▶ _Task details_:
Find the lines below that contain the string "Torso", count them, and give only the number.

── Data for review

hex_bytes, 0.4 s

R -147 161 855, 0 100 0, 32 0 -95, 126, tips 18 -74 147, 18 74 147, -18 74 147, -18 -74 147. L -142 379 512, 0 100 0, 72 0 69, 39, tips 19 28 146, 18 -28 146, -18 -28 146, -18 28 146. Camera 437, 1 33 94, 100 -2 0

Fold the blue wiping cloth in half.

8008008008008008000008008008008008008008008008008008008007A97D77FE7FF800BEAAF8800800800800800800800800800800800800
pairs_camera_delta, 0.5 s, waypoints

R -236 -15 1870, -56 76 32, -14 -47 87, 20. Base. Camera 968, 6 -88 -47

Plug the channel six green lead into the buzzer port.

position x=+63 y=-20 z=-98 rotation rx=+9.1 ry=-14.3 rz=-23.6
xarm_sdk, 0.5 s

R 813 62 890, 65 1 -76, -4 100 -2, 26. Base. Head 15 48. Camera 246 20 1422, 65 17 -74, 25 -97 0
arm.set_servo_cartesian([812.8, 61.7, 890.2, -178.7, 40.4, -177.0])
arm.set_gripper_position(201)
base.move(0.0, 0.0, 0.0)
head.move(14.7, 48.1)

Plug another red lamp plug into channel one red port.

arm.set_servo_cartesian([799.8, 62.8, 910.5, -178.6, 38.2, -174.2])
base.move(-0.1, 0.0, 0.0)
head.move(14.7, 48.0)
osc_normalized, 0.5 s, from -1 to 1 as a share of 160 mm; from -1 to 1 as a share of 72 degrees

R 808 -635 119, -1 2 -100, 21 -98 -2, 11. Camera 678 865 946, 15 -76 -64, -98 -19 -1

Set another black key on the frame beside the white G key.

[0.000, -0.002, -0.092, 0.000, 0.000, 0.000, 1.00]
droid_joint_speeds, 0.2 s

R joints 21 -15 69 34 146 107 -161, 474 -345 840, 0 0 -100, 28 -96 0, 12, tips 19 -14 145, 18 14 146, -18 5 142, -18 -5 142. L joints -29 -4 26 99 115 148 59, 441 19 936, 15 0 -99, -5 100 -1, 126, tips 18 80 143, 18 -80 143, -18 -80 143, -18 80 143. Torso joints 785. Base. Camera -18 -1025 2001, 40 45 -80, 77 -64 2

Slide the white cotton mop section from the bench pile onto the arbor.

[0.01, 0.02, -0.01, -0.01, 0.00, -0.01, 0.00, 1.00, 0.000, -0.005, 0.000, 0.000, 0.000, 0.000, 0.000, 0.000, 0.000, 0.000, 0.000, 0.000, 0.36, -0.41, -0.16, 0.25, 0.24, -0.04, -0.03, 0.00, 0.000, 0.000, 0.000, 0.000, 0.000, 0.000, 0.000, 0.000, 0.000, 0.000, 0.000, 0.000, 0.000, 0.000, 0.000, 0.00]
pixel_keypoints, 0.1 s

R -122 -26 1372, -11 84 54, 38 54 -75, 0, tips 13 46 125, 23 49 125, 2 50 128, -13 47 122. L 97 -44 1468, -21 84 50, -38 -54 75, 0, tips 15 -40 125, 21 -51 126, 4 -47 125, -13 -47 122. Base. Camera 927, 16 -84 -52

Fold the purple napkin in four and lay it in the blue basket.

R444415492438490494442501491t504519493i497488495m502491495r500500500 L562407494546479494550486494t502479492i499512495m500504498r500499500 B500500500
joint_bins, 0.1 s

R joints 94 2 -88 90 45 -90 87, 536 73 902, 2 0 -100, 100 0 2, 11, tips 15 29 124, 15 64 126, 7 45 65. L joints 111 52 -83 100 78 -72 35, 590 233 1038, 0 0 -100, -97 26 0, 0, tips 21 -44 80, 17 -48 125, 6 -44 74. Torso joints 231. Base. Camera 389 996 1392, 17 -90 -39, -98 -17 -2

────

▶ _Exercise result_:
2